Публицист не мог пройти мимо этого знакового для Петровской эпохи образа. В "слове" заметно влияние древнерусских традиций жития и воинской повести, тем более что житие об Александре Невском (что в медиевистику давно и прочно вошло) создано в жанре воинской повести. Культ этого героя утверждался во многих произведениях Петровской эпохи. Тот же Феофан Прокопович ещё в своих киевских "словах" и "речах" с Александром Невским сравнивал Петра I и Меншикова (о чём мы уже выше писали).
"Как мне спастися?", "Како живот вечный наследити?" (94) – так же как и в "Слове по долгом странствии возвратившагося", эпиграф взят из Евангелия от Луки и носит философский характер. Прокопович не берёт на себя всю полноту ответа, "ибо ответ господень сугубое дело содержит, яко же от евангельской повести слышахом: "Возлюби же господа твоего и ближняго твоего"" (94). Любовь к ближнему – это прежде всего исполнение своего долга не только перед Богом, но и перед людьми, перед Отечеством; и следует это делать так, как делал благоверный князь Александр Невский.

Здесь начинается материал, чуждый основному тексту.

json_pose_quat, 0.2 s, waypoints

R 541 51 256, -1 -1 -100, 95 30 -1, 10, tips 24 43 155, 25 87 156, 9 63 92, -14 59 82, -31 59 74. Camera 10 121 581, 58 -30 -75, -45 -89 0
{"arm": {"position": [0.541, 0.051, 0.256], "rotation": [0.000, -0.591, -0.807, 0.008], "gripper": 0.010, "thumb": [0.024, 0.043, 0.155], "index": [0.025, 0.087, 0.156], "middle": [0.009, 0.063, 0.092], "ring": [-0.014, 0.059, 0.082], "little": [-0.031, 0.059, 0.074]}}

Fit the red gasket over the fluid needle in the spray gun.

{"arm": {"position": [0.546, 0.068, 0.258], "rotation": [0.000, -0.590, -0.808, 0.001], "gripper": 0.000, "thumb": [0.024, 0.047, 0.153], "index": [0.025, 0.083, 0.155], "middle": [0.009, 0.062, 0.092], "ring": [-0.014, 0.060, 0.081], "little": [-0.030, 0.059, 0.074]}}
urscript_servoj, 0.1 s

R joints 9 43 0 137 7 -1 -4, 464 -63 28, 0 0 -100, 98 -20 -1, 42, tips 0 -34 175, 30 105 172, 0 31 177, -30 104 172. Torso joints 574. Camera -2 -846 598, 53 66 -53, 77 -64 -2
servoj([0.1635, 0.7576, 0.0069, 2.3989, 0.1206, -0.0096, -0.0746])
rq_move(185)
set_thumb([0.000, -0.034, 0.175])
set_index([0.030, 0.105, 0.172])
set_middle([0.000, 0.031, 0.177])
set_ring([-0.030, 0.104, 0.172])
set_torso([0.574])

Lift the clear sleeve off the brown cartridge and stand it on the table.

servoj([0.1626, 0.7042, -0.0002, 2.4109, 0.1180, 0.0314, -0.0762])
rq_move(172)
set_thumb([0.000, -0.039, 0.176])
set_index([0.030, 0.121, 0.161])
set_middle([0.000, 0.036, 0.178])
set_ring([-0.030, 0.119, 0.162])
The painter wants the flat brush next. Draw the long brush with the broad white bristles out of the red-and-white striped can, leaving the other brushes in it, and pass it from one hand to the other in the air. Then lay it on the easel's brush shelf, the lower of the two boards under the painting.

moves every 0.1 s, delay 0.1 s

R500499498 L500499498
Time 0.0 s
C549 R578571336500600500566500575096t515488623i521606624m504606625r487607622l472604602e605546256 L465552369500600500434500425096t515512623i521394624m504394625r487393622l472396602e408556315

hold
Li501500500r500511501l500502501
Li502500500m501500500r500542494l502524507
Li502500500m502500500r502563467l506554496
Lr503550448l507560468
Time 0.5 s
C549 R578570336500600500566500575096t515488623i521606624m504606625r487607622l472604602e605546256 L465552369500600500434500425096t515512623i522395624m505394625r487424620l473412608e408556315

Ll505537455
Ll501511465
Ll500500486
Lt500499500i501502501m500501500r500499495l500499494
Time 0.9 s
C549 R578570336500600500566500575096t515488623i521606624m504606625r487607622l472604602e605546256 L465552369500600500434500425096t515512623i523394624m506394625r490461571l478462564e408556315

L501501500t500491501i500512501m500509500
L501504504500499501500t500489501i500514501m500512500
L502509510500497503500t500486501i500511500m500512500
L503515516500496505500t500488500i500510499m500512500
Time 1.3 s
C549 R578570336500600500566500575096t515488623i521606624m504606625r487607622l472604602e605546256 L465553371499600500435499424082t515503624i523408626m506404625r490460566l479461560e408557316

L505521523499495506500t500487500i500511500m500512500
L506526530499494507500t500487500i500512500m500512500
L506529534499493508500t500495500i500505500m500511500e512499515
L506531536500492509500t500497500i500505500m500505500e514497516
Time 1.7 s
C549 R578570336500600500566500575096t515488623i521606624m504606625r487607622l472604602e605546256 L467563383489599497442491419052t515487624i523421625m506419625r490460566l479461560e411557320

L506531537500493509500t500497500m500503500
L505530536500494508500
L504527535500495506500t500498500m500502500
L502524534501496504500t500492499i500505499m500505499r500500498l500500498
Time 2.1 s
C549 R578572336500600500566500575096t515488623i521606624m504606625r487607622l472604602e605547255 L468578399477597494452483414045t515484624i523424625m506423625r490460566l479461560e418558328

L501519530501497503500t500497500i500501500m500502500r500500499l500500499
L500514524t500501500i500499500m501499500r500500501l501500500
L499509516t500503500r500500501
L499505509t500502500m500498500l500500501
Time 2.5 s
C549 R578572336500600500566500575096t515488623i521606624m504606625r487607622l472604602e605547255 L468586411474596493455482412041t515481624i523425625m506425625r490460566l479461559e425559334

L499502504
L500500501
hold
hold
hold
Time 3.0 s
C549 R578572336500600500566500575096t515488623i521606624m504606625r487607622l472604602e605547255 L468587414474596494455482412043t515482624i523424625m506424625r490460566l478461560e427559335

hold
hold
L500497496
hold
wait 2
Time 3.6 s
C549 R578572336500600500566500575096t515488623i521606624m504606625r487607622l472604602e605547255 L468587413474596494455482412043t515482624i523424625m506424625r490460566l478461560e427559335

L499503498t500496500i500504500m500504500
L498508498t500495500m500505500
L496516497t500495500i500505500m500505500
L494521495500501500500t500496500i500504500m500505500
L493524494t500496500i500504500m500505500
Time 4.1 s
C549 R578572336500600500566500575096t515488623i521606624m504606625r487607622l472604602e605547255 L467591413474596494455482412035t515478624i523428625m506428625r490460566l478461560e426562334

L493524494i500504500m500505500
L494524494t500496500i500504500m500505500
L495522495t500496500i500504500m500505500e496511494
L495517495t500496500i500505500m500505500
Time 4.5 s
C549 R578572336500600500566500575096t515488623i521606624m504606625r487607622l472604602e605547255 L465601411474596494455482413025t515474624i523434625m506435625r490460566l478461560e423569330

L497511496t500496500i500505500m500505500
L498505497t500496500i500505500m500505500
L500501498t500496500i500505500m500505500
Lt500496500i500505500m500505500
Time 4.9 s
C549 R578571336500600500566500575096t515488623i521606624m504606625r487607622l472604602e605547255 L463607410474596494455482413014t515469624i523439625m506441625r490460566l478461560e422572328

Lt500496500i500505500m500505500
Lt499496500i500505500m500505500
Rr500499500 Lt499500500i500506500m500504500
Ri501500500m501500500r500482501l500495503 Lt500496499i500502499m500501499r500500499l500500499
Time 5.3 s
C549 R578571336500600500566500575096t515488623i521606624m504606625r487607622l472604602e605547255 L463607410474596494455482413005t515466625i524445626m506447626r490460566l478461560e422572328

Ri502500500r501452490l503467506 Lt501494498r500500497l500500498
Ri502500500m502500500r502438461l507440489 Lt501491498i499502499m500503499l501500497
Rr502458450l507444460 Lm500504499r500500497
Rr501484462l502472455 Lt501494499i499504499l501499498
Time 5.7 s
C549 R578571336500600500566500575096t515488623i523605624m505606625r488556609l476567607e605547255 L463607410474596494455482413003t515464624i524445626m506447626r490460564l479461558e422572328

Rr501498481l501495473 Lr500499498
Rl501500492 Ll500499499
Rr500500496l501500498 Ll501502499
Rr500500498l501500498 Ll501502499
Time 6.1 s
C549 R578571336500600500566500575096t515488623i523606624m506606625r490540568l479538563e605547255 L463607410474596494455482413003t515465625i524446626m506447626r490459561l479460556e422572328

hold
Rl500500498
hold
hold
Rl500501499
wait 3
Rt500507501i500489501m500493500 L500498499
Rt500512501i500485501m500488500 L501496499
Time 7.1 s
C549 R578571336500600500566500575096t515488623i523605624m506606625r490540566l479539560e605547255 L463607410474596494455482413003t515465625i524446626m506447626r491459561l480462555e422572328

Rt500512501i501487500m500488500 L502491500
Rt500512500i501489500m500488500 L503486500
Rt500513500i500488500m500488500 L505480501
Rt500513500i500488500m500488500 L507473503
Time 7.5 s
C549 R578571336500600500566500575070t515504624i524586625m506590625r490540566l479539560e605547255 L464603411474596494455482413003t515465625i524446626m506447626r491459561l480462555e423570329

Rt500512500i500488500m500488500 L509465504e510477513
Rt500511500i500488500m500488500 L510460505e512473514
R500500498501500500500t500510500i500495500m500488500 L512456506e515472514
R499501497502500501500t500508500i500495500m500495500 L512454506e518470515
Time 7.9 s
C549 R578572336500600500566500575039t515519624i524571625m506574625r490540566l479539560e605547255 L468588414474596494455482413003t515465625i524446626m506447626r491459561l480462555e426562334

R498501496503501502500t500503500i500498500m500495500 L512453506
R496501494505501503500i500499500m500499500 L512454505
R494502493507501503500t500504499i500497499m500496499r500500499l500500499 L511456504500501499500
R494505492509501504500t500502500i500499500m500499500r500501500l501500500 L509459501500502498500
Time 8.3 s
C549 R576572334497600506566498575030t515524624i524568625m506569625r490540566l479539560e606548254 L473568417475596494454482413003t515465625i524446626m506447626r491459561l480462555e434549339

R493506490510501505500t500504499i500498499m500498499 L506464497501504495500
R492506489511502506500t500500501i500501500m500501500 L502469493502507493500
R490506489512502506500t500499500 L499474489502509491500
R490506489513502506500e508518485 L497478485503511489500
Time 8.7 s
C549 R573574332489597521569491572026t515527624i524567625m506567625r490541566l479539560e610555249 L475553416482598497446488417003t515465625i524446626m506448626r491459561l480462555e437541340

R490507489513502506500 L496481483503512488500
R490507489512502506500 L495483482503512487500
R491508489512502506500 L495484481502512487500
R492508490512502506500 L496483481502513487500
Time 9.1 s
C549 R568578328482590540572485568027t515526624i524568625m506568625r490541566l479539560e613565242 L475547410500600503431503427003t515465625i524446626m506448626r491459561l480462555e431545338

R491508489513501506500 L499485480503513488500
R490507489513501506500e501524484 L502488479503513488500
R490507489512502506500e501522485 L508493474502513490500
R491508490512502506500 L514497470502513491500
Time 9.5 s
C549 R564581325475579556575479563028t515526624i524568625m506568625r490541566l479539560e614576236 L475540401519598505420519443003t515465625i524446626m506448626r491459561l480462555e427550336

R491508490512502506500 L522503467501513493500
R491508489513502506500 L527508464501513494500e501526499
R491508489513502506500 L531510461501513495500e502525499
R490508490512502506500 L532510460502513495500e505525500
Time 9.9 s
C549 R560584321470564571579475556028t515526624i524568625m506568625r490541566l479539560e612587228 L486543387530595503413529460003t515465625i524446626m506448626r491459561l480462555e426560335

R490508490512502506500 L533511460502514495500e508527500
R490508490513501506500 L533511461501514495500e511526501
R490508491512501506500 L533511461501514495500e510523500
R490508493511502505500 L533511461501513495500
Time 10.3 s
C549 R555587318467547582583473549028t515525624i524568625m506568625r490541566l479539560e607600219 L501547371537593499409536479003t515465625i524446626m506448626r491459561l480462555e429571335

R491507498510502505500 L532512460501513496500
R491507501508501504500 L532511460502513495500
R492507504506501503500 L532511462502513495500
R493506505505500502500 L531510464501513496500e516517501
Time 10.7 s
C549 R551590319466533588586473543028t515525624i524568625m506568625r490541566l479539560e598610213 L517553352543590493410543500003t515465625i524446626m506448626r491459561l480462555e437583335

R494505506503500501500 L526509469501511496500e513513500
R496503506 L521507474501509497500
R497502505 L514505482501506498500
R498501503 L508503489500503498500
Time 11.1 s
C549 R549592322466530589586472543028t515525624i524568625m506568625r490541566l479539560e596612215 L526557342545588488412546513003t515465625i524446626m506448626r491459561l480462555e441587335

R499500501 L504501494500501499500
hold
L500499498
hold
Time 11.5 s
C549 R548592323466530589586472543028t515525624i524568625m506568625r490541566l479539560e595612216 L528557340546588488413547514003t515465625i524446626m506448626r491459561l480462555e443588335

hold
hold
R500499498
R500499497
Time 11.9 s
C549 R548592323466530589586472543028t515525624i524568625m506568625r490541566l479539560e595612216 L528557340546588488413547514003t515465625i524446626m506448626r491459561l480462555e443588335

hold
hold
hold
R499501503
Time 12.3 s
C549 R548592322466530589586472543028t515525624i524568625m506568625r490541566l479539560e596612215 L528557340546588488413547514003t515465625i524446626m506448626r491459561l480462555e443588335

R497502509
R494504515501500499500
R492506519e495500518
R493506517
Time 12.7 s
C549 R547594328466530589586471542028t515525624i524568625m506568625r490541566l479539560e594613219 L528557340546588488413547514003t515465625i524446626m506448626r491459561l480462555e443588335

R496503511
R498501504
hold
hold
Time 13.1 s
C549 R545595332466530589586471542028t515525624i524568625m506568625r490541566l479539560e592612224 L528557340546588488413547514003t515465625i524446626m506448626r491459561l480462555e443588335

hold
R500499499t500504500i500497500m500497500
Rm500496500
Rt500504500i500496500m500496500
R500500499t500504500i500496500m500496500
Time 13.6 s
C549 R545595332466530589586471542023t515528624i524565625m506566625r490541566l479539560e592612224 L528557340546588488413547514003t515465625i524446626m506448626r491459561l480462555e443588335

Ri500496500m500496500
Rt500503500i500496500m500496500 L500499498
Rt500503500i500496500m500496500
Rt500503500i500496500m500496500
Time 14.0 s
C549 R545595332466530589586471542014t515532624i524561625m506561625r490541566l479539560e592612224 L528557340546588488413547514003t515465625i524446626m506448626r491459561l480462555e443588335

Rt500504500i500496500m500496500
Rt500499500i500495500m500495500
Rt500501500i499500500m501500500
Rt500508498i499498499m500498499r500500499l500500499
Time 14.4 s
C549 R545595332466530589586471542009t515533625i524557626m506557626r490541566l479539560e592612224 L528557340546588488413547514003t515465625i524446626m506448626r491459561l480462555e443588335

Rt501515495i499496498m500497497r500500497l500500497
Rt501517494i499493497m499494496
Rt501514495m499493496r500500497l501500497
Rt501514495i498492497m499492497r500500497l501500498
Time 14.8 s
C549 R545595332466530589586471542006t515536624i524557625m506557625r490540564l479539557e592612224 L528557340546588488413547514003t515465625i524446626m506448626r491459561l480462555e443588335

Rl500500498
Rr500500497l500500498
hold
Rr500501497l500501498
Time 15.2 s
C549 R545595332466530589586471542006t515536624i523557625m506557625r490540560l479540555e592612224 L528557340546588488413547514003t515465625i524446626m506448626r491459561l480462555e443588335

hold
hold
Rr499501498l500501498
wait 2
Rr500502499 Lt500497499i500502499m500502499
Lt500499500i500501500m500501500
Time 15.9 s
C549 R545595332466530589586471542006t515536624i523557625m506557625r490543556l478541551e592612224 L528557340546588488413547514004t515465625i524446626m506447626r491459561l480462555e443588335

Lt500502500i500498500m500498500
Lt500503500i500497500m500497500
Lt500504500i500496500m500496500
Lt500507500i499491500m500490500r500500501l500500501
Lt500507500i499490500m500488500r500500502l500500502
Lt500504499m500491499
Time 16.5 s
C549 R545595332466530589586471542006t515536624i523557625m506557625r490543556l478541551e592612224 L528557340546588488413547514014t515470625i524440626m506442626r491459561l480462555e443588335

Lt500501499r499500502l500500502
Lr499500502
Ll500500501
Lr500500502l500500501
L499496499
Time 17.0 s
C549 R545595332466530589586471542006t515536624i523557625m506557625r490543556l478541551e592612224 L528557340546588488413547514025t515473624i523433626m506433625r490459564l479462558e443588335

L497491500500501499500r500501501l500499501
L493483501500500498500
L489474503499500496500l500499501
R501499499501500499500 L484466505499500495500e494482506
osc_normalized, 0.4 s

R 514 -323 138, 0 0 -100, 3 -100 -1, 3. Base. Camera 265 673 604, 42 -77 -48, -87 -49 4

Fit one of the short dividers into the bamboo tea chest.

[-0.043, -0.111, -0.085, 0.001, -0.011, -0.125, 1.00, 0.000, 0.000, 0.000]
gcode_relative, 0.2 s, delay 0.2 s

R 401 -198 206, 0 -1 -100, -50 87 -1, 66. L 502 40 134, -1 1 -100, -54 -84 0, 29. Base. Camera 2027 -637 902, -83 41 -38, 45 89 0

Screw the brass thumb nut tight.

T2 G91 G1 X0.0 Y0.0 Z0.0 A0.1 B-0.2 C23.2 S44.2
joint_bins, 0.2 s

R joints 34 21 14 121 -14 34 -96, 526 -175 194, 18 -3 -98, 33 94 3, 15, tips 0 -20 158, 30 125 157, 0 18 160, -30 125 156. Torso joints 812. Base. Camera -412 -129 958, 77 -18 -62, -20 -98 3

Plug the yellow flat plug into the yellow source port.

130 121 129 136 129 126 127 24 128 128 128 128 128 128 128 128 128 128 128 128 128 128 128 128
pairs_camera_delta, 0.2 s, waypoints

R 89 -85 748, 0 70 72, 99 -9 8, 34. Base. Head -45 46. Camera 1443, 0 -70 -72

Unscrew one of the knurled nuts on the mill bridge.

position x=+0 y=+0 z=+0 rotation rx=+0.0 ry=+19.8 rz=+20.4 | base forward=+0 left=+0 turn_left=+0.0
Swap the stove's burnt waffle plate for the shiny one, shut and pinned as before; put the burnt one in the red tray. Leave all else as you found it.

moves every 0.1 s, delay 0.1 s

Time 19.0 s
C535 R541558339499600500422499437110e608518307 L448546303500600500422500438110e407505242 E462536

"Суетное" и "непотребное" следует отринуть, необходимо "творити имать по званию своему, сиесть: что царь, что подчиненные ему судия и правитель, что воин, что купец, что брачный и что безженный творити и чего не творити долженствует" (96). Совершенно в духе Петра I оратор размышляет об обязанностях гражданина, при этом он ссылается на "естественный разум" (97), что, впрочем, не противоречит, по Феофану, и учению о Боге – каждому своё. Сарказмом наполнены и прямые, и косвенные намёки проповедника в адрес монахов: "Судия, на пример, когда суда его ждут обидимии, он в церкви на пении. Да, доброе дело. Но аще само собою и доброе, обаче понеже не во время и с презрением воли божия, како доброе, како богоугодное быти может? Ищут суда обедимии братия и не обретают А для чего? Судия богомольствует. О, аще кая ина есть, яко сия молитва в грех!" (97–98). Вывод прост: вроде бы утрируя ситуацию, Феофан поднимает важную государственную проблему – прежде всего дело как служение Отечеству и государю. Вновь оратор напоминает о необходимости проверять свои деяния "разумом естественным" (98). "И просто рещи, всяк разсуждай, чесого звания твое требует от тебе, и делом исполняй требование его. И то дело спасенное, то дело богоугодное и всякое по чину звания своего первейшее, главнейшее и нужднейшее" (98–99). Выдвинув политически значимый синонимический ряд "мир – блаженство – тишина" и образ-метафору "корабль всемирного жительства", Феофан Прокопович во многих "словах" и "речах" сделает эти понятия ключевыми. В "Слове в день Александра Невского" художник несколько трансформирует образ корабля; у корабля появляется кормчий, – государь, сохраняющий "в волнении корабль цел" (100). Происходит актуализация извечных, освящённых Писанием истин, а в качестве иллюстраций дано жизнеописание Александра Невского, причём на первом месте его воинские, государственные заслуги (то же самое мы наблюдали в "Слове о равноапостольном князе Владимире" и особенно в трагедокомедии "Владимир"). Долг перед Отечеством и государем, а уж потом перед Богом – лейтмотив всего творчества Феофана Прокоповича, особенно при жизни Петра I.
"Как спастися?" – вновь задаёт оратор вопрос уже в конце слова и даёт ответ: следуй за "разумом естественным", "священным писанием", подражай делам "ныне празднуемого угодника божия", т. е. Александра Невского, – "дело, яко дело" (101).